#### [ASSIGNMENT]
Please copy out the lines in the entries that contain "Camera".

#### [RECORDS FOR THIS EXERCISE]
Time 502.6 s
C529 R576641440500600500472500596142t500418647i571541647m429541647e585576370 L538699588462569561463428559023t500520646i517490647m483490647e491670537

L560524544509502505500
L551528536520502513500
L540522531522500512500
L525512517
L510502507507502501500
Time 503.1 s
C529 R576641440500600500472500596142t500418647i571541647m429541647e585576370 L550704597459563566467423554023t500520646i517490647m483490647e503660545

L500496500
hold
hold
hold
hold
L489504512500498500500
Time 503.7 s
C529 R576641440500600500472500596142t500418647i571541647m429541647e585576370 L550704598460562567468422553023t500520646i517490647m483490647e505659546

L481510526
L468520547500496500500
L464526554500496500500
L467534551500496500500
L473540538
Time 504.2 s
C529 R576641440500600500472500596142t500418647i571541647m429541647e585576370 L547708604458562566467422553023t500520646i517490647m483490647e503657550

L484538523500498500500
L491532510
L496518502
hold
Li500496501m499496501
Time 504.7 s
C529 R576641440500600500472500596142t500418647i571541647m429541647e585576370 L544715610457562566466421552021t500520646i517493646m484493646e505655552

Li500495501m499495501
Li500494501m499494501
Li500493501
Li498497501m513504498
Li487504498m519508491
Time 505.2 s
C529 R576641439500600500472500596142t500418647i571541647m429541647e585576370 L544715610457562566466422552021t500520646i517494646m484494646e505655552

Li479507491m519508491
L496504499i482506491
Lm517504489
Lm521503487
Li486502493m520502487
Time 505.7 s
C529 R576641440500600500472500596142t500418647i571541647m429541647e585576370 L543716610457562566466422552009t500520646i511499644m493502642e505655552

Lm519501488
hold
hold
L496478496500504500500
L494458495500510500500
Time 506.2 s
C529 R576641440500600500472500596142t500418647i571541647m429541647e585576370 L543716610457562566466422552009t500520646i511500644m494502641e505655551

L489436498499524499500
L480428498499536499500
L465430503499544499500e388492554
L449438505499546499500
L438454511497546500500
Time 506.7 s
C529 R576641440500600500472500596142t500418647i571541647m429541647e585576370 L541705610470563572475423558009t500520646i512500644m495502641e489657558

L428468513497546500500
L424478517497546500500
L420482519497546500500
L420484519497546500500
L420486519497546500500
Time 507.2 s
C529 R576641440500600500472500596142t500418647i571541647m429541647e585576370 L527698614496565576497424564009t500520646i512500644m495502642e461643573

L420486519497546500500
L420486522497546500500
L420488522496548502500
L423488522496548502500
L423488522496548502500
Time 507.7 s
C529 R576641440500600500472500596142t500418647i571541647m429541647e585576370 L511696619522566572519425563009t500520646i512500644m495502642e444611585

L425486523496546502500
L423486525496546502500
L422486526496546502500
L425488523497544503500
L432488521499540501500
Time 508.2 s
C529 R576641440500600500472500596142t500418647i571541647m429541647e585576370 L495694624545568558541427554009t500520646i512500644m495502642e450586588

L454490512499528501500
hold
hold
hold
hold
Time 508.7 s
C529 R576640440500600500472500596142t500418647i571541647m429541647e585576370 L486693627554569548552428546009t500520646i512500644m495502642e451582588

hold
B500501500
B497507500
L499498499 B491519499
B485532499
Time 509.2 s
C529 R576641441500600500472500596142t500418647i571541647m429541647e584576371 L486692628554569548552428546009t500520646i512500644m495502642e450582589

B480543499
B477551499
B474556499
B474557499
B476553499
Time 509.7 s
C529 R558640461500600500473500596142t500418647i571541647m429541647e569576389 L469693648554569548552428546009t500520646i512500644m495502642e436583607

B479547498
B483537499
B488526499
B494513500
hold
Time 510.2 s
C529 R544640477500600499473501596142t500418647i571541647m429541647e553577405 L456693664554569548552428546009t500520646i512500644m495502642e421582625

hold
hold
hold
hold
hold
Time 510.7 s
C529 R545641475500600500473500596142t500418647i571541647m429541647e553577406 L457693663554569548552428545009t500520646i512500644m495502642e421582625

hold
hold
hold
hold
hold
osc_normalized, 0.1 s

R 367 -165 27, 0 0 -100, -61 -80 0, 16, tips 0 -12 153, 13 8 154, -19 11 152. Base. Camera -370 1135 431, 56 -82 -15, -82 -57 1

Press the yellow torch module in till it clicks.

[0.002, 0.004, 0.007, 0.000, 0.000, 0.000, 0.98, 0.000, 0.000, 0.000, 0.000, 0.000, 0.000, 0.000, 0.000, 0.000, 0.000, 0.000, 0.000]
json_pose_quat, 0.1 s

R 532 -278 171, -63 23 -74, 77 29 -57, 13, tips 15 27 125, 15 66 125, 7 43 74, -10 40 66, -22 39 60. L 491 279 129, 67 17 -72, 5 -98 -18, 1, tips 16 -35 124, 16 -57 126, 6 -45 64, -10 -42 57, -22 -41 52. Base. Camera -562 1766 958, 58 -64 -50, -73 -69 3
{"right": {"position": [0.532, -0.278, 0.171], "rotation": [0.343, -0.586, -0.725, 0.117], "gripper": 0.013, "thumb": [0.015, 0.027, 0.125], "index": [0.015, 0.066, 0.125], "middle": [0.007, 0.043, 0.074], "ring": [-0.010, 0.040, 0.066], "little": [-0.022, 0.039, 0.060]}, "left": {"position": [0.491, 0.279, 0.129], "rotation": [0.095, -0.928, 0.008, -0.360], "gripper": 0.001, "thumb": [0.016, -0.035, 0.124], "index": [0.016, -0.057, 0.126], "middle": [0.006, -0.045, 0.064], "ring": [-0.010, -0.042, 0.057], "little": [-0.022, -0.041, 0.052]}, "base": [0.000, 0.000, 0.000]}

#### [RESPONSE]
R 367 -165 27, 0 0 -100, -61 -80 0, 16, tips 0 -12 153, 13 8 154, -19 11 152. Base. Camera -370 1135 431, 56 -82 -15, -82 -57 1
R 532 -278 171, -63 23 -74, 77 29 -57, 13, tips 15 27 125, 15 66 125, 7 43 74, -10 40 66, -22 39 60. L 491 279 129, 67 17 -72, 5 -98 -18, 1, tips 16 -35 124, 16 -57 126, 6 -45 64, -10 -42 57, -22 -41 52. Base. Camera -562 1766 958, 58 -64 -50, -73 -69 3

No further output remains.